Projeto de Algoritmos

Filas

Uma fila é uma estrutura de dados que admite inserção de novos elementos e remoção de elementos antigos.  Mais especificamente, uma  fila (= queue)  é uma estrutura sujeita à seguinte regra de operação: sempre que houver uma remoção, o elemento removido é o que está na estrutura há mais tempo.

Em outras palavras, o primeiro objeto a ser inserido na fila é também o primeiro a ser removido. Essa política é conhecida pela sigla FIFO (= First-In-First-Out).
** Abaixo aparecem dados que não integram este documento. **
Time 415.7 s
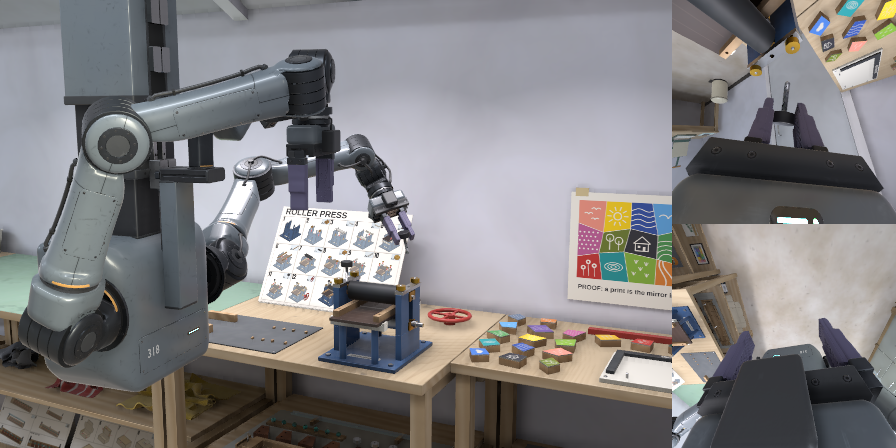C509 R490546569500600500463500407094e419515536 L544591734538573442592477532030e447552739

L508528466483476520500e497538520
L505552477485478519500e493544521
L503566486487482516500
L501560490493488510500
Veja o verbete Queue na Wikipedia.

Implementação em um vetor

Suponha que nossa fila FIFO mora em um vetor fila[0..N-1].  Suponha que os elementos do vetor são inteiros (isso é só um exemplo; os elementos da fila poderiam ser quaisquer outros objetos).  A parte do vetor ocupada pela fila será

fila[ini..fim-1].

0   ini         fim     N-1
                     

 

O primeiro elemento da fila está na posição ini e o último na posição fim-1.  A fila está vazia se  ini == fim  e cheia se  fim == N.    Para remover (= delete = de-queue) um elemento da fila basta fazer

   x = fila[ini++];  

Isso equivale ao par de instruções  "x = fila[ini]; ini += 1;",  nesta ordem.  É claro que você só deve fazer isso se tiver certeza de que a fila não está vazia.    Para inserir (= insert = enqueue) um objeto y na fila basta fazer

   fila[fim++] = y;  

Note como a coisa funciona bem mesmo quando a fila está vazia. É claro que você só deve inserir um elemento na fila se ela não estiver cheia; caso contrário a fila transborda (transbordar = to overflow).  Em geral, a tentativa de inserir em uma fila cheia é uma situação excepcional, que indica um mau planejamento lógico do seu programa.

Aplicação: distâncias

Eis uma aplicação clássica do conceito de fila. Imagine 6 cidades numeradas de 0 a 5 e interligadas por estradas de mão única. (É claro que você pode trocar "6" pelo seu número favorito.) As ligações entre as cidades são representadas por uma matriz A da seguinte maneira:

A[i][j] vale 1  se existe estrada da cidade i para a cidade j

e vale 0 em caso contrário. Suponha que a matriz tem zeros na diagonal, embora isso não seja importante.   Exemplo:

0 1 2 3 4 5
0 0 0 0 0 0 0
1 1 0 0 0 0 0
2 0 1 0 0 1 0
3 0 0 1 0 1 0
4 1 0 0 0 0 0
5 0 1 0 0 0 0

A distância de uma cidade c a uma outra j é o menor número de estradas que devo percorrer para ir de cj.  Nosso problema:  dada uma cidade c,

determinar a distância de c a cada uma das demais cidades.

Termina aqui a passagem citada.